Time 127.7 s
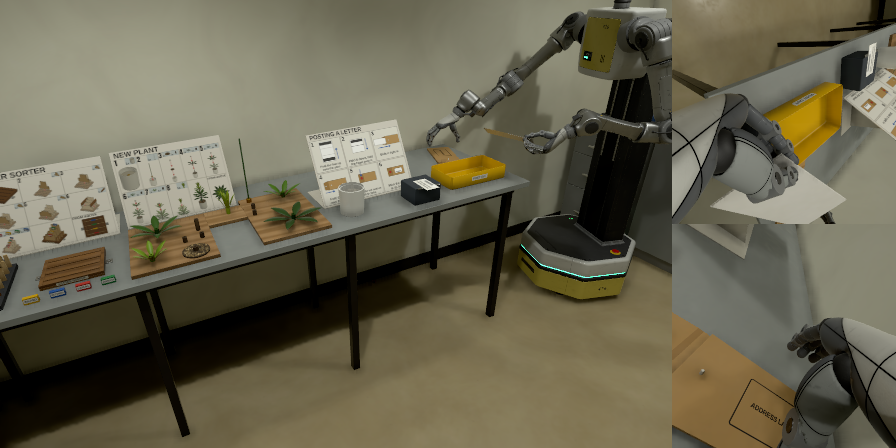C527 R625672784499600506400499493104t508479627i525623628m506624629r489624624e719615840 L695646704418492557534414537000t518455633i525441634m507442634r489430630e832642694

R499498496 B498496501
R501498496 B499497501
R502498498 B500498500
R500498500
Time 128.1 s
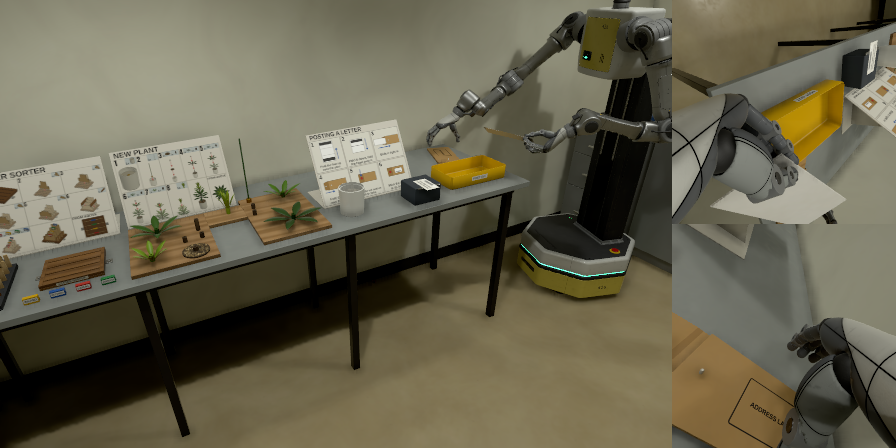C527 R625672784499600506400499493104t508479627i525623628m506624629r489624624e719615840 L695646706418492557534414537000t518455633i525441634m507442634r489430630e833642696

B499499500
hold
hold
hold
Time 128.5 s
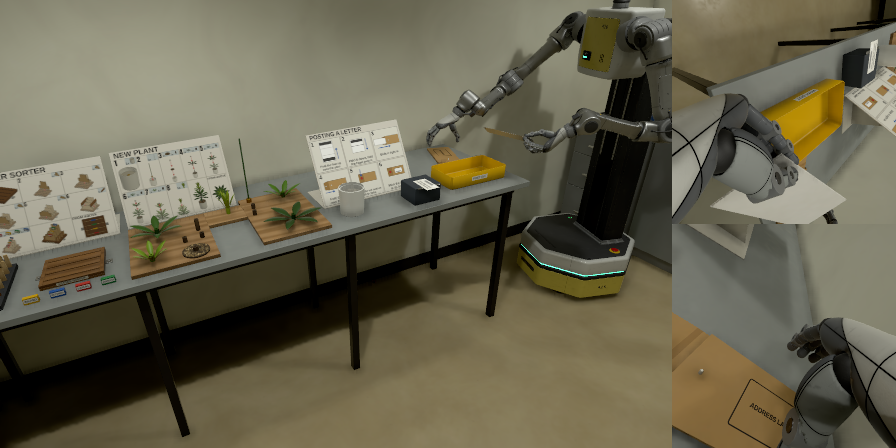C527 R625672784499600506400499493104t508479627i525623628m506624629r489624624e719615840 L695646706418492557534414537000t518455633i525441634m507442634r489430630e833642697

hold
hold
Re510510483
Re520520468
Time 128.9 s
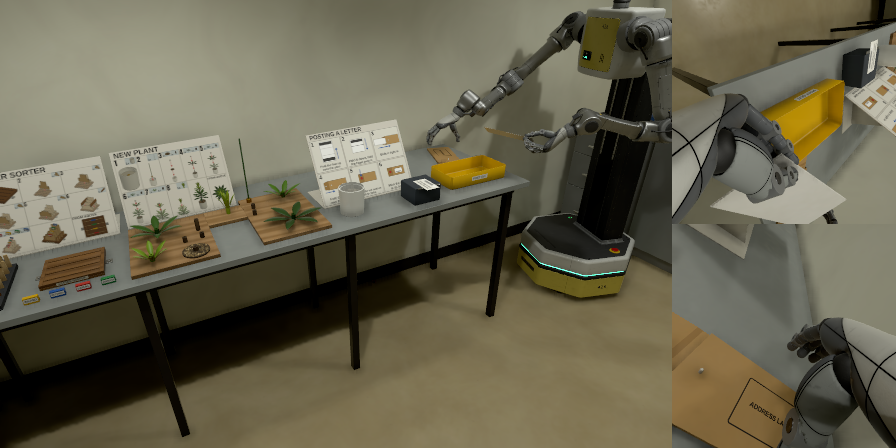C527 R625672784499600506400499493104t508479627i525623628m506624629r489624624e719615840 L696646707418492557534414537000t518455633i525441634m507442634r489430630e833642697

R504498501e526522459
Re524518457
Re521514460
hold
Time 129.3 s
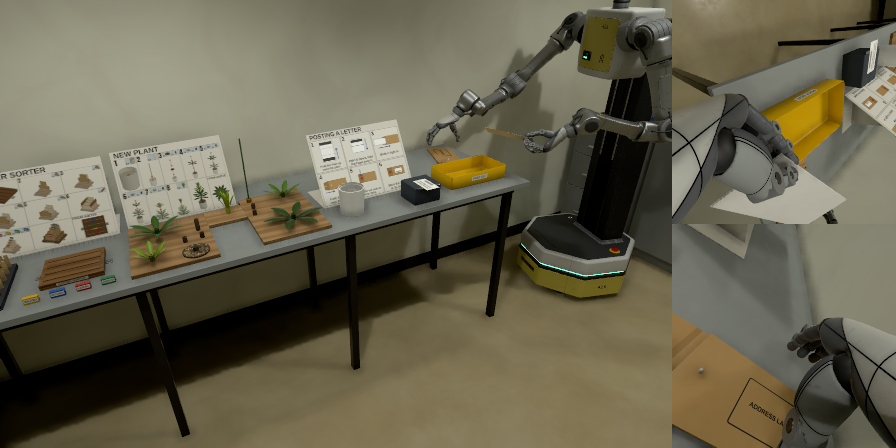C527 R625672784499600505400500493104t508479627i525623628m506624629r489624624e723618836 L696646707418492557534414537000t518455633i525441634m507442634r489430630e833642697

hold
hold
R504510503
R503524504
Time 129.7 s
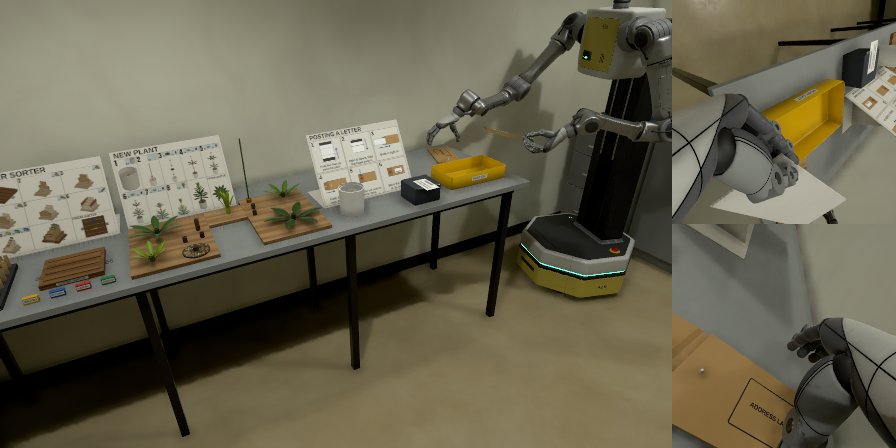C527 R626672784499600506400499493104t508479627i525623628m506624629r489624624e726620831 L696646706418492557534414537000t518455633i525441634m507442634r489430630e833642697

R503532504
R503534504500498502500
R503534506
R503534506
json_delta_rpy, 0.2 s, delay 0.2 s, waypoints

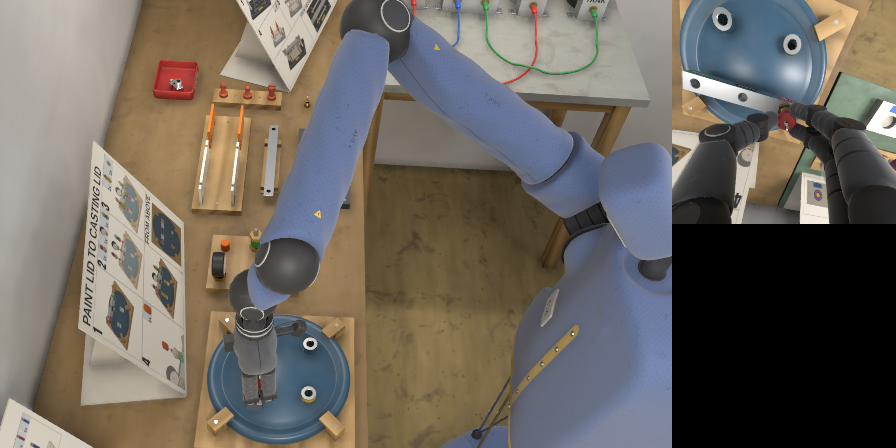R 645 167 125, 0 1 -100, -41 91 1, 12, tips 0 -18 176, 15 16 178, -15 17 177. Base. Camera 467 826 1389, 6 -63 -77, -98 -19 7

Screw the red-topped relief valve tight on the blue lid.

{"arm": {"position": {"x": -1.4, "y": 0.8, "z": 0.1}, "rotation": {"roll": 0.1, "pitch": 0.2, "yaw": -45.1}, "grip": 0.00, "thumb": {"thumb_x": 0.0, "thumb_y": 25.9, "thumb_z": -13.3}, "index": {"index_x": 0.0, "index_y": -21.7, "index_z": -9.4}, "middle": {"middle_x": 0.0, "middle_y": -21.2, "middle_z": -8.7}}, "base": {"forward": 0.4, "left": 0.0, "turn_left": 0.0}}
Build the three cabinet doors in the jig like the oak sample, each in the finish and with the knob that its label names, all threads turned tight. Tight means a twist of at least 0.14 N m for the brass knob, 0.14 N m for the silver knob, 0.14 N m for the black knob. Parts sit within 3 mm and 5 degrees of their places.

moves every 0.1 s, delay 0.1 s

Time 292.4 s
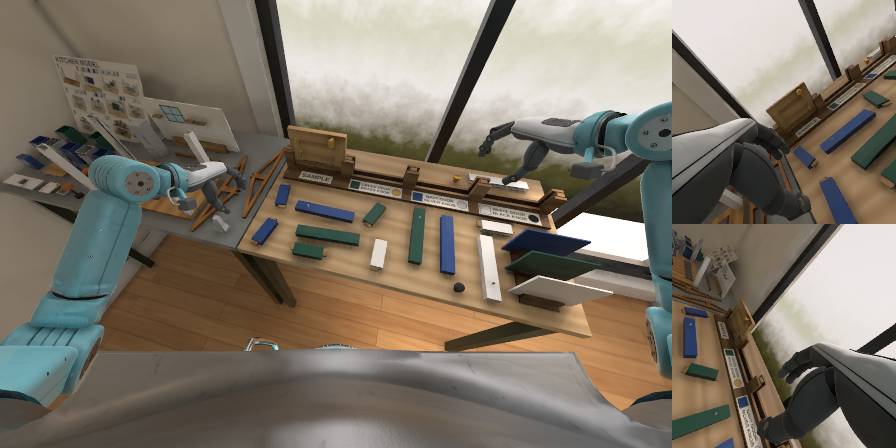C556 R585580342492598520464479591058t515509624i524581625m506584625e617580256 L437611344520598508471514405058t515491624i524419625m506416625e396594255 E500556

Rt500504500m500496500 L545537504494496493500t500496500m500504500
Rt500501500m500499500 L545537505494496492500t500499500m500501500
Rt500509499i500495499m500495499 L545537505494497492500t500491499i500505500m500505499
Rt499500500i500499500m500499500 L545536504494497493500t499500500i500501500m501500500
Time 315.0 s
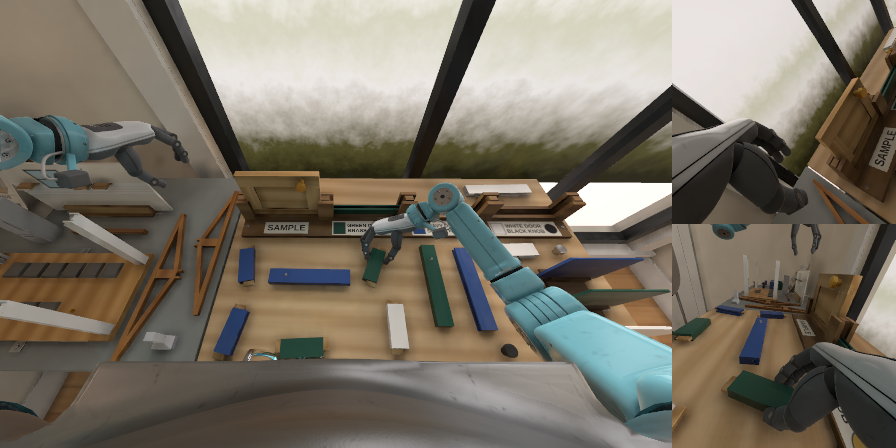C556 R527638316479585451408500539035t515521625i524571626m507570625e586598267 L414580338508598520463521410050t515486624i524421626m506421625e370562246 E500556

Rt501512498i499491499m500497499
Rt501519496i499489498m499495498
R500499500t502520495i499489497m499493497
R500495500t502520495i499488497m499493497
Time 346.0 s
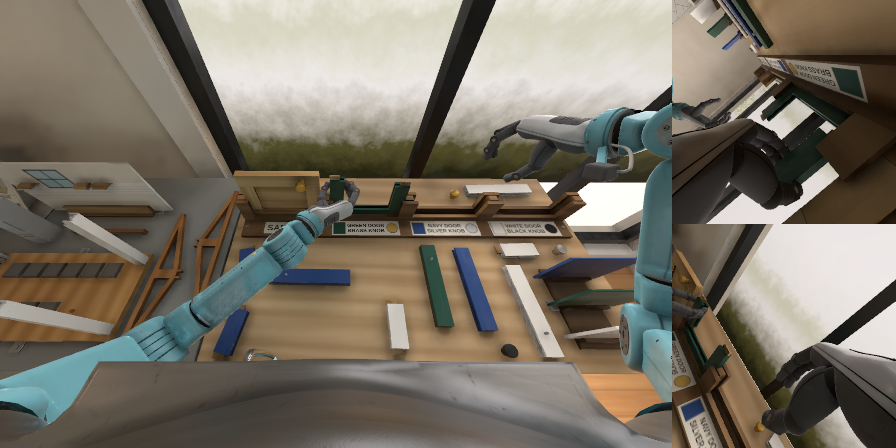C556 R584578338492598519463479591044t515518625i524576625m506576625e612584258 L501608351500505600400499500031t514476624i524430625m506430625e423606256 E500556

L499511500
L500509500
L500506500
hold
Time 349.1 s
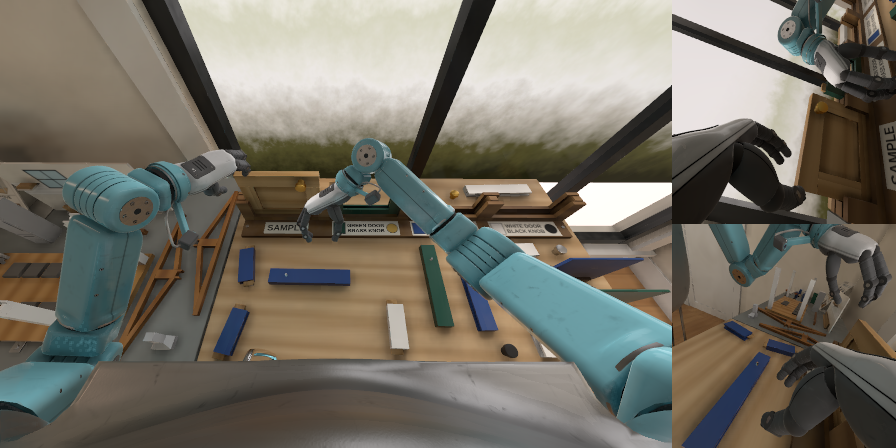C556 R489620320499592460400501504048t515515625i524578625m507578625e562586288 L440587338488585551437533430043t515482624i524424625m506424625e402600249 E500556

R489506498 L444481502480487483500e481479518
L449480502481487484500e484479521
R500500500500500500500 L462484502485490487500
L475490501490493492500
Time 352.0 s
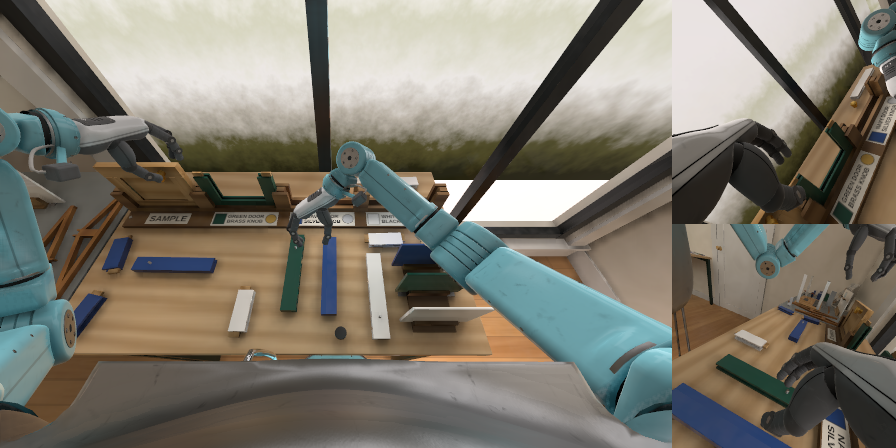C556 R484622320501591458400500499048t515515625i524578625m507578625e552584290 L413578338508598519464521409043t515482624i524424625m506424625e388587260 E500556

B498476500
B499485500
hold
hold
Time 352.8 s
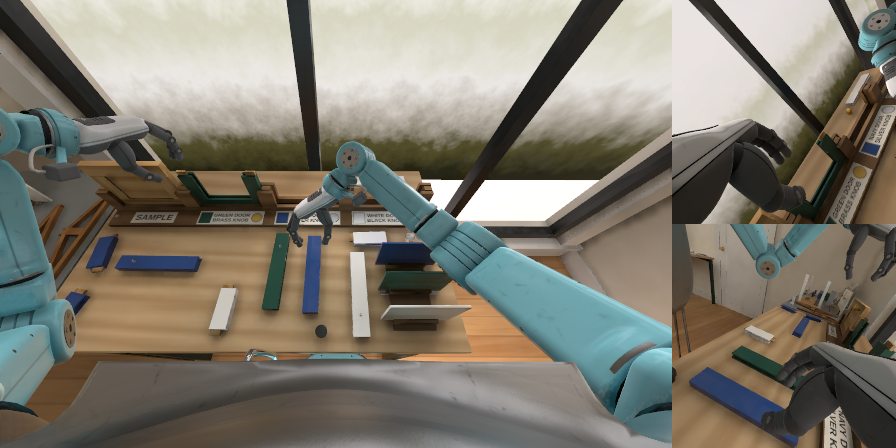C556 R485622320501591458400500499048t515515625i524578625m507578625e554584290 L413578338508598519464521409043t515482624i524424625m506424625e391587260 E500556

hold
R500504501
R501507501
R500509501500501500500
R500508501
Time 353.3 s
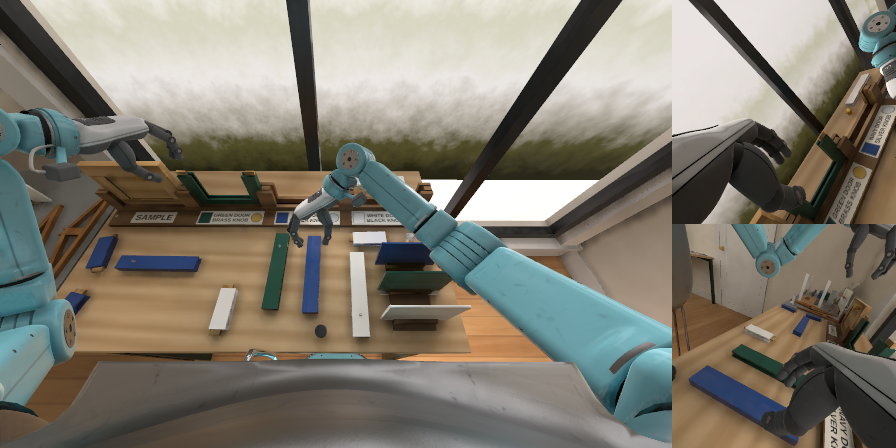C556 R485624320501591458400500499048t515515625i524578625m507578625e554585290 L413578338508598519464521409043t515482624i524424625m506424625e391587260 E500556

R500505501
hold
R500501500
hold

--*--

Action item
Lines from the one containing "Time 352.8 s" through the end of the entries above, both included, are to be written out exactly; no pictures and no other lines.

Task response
Time 352.8 s
C556 R485622320501591458400500499048t515515625i524578625m507578625e554584290 L413578338508598519464521409043t515482624i524424625m506424625e391587260 E500556

hold
R500504501
R501507501
R500509501500501500500
R500508501
Time 353.3 s
C556 R485624320501591458400500499048t515515625i524578625m507578625e554585290 L413578338508598519464521409043t515482624i524424625m506424625e391587260 E500556

R500505501
hold
R500501500
hold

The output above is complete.